Liar's Poker
- Original 1989 hardcover jacket
- Author: Michael Lewis
- Language: English
- Genre: Economics
- Publisher: W. W. Norton & Company
- Publication date: October 17, 1989
- Publication place: United States
- Media type: Hardcover
- Pages: 256
- ISBN: 9780393027501
- OCLC: 19321697
- Followed by: The Money Culture

= Liar's Poker =

1989 book by Michael Lewis

Liar's Poker is a non-fiction, semi-autobiographical book by Michael Lewis describing the author's experiences as a bond salesman on Wall Street during the late 1980s.

First published in 1989, it is considered one of the books that defined Wall Street during the 1980s, along with Bryan Burrough and John Helyar's Barbarians at the Gate: The Fall of RJR Nabisco, and the fictional The Bonfire of the Vanities by Tom Wolfe. The book captures an important period in the history of Wall Street. Two important figures in that history feature prominently in the text, the head of Salomon Brothers' mortgage department Lewis Ranieri and the firm's CEO John Gutfreund.

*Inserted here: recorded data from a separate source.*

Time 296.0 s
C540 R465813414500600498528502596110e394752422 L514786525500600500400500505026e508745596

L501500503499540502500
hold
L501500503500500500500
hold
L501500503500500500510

The book's name is taken from liar's poker, a gambling game popular with the bond traders in the book.

==Synopsis==
The narrative of Liar's Poker jumps back and forth between two different threads.

One thread is autobiographical: it follows Lewis through his college education, his hiring by Salomon Brothers (now a subsidiary of Citigroup) in 1984, and his training at the firm. It is a first-person account of the personalities, workplace practices, and culture of bond traders. Several high-ranking Salomon Brothers employees of the era, such as arbitrageur John Meriwether, mortgage department head Lewis Ranieri, and firm CEO John Gutfreund, feature prominently.

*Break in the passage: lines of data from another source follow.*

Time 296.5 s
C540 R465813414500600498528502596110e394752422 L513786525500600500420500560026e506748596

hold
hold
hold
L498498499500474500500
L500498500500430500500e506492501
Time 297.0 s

The book's other thread gives an overview of Wall Street history before focusing on the history of Salomon Brothers in particular. This thread is less dependent on Lewis' personal experience and features quotes drawn from interviews. It is primarily concerned with how the Salomon Brothers firm almost single-handedly created a market for mortgage bonds that made the firm wealthy, only to be outdone by Michael Milken and his junk bonds.

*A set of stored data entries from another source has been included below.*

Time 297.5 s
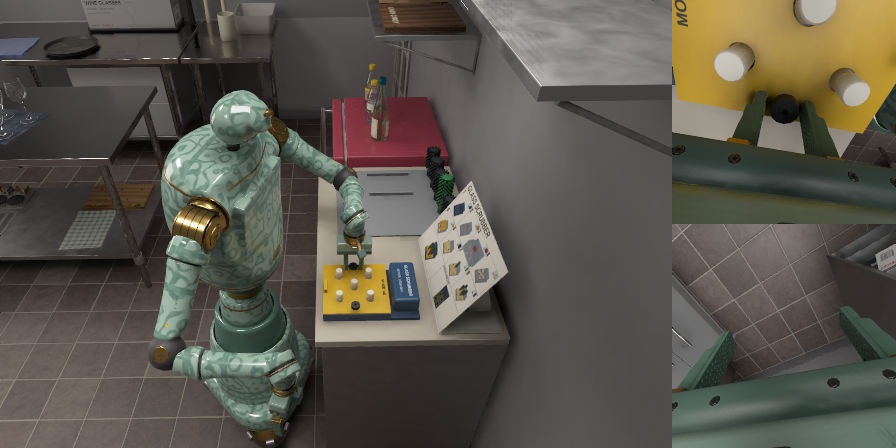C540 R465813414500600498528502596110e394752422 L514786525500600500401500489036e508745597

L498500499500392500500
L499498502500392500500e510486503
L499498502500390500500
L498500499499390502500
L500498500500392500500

===Biographical section===
Lewis was an art history student at Princeton University who wanted to break into Wall Street to make money. He describes his almost pathetic attempts to find a finance job, only to be roundly rejected by every firm to which he applied. For example, in 1982 Lehman Brothers had rejected his employment application. He then enrolled in the London School of Economics to gain a master's degree in economics.

While in England, Lewis was invited to a banquet hosted by the Queen Mother, where his cousin, Baroness Linda Monroe von Stauffenberg, one of the organizers of the banquet, purposefully seated him next to the wife of the London managing partner of Salomon Brothers. Lewis's cousin hoped that his intelligence might impress the partner's wife enough to suggest to her husband that Lewis be given a job with Salomon Brothers. The strategy worked, and Lewis was granted an interview and subsequently received a job offer.

Lewis then moved to New York City for Salomon's training program. Here he was appalled at the sophomoric, obtuse and obnoxious behavior of some of his fellow trainees as they were indoctrinated into the money culture of Salomon Brothers and the Wall Street culture as a whole.

From New York, Lewis was shipped off to the London office of Salomon Brothers as a bond salesman. Despite his lack of knowledge, he was soon handling millions of dollars in investment accounts. In 1987 he witnessed a near-hostile takeover of Salomon Brothers but survived with his job. However, growing disillusioned with his work, Lewis quit the firm at the beginning of 1988 to write this book and become a financial journalist. The book was published October 17, 1989.

===Wall Street culture===
The book is an unflattering portrayal of Wall Street traders and salesmen, their personalities, their beliefs and their work practices.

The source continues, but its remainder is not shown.